New Road was built towards the northern limit of the marshes in 1810 by the Tilbury Turnpike Trust, to shorten the distance troops would have to travel to the Tilbury Fort during the Napoleonic War. The London, Tilbury and Southend Railway was built through the north of the area in 1854 with a level crossing at Manor Way and the nearest station at Rainham. Waste arriving by barge from central London and dredging of the River Thames in the late 19th and early 20th centuries was disposed in the marshland and consequently the land is at risk of contamination.

Romford Rural District Council was the local authority for the area from 1894. The council built the Riverside Sewage Treatment Works in 1924 to deal with sewage from Dagenham. Ownership passed to Dagenham Urban District Council when Hornchurch and Dagenham were split off from the rural district in 1926. The works were expanded in the 1960s by Dagenham Borough Council. Hornchurch Marshes were part of Hornchurch Urban District from 1926 to 1965.

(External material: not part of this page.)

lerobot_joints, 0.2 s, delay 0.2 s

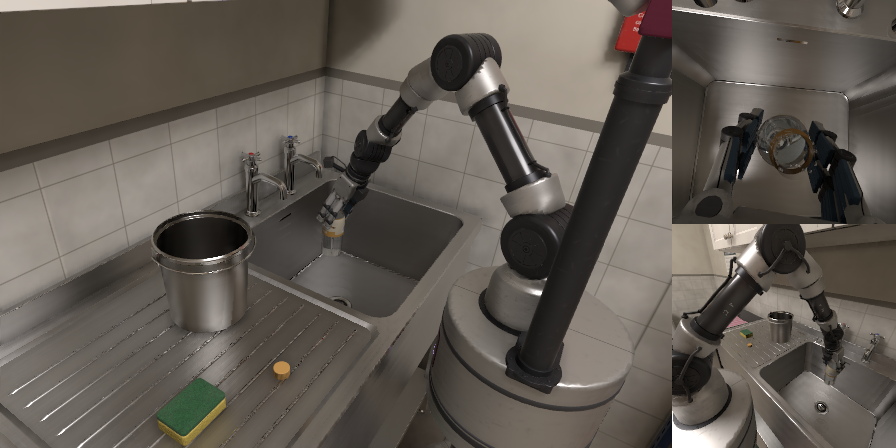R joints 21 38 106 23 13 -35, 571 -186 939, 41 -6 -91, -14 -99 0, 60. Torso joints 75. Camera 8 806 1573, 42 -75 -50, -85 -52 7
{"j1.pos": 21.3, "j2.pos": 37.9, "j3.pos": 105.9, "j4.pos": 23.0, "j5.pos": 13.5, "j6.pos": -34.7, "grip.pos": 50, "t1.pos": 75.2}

In the 1950s a foundry was built as part of the Ford Dagenham plant land in Hornchurch, covering 200 acres. The area was flooded during the North Sea flood of 1953. Land ownership consolidated as the marshes industrialised, with the Ford Motor Company and the Greater London Council, who now operated the sewage works, owning most of the land in the early 1970s. It became an area of regeneration by the early 21st century and was included in the London Riverside section of the Thames Gateway redevelopment zone. Local planning powers were held by the London Thames Gateway Development Corporation from 2004 to 2013.

==Geography==
The area is bounded by the River Ingrebourne to the east, the River Thames to the south and River Beam to the west. In the north the A1306 New Road marks the beginning of the residential area of South Hornchurch. It is the location of two of the Dagenham wind turbines. Frog Island is located at the southeastern extremity.

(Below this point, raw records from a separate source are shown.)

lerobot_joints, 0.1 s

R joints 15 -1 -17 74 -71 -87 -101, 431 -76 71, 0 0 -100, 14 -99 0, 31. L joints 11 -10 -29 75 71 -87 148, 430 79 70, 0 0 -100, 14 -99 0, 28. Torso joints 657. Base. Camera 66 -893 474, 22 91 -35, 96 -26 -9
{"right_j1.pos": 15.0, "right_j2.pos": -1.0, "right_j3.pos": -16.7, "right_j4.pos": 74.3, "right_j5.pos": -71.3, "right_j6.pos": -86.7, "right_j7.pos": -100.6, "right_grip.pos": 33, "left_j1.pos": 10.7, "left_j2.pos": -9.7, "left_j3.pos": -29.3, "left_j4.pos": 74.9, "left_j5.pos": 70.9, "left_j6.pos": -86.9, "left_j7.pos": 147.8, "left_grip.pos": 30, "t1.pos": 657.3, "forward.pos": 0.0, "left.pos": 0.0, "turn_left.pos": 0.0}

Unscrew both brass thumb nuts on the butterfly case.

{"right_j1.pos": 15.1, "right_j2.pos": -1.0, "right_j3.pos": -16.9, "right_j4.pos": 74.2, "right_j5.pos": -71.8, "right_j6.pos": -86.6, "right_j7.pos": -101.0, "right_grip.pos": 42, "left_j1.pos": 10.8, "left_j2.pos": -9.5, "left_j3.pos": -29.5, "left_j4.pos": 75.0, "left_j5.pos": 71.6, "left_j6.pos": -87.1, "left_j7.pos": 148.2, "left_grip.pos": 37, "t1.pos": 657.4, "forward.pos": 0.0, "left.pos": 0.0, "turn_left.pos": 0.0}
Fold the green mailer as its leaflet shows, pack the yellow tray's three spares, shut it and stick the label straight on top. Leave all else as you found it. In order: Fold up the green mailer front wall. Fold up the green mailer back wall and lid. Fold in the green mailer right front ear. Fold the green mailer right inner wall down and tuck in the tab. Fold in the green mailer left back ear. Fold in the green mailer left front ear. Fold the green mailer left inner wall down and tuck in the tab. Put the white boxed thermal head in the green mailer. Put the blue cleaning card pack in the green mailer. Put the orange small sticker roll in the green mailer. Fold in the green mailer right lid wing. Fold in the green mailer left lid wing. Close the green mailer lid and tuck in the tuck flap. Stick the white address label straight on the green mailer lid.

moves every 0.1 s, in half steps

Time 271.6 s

Extending into Dagenham is the new residential neighbourhood of Beam Park to the northwest. South of there is the Beam Reach commercial regeneration area and the Centre for Engineering and Manufacturing Excellence (CEME). To the east is the town of Rainham and the Rainham Marshes. The Hornchurch Marshes and most of South Hornchurch form part of the Rainham post town for postal addresses. There is a Hornchurch Marshes Middle Layer Super Output Area (MSOA) for Census recording. It extends some distance north of the New Road. The population of this area at the 2011 United Kingdom census was 8,831 in 3,604 households.

The area is vulnerable to tidal flooding from the River Thames should an extreme flood event occur. Aside from the boundary rivers there are a number of smaller watercourses, including Pooles Sewer and the Havering New Sewer, that ultimately flow into the Thames at Havering Sluice. The Beam and Ingrebourne are also protected from tidal flooding by Beam Sluice and Frog Island Sluice at their outfall. Sections of Thames tidal defence walls also provide flood mitigation.

==Economy==
The Greater London Authority has designated the whole area as a strategic industrial location, where proposals for development should not compromise accommodating industrial activities. The Fairview Industrial Estate is occupied by over 100 businesses. The area, with the exception of land owned by the Ford Motor Company, is part of the London Riverside business improvement district.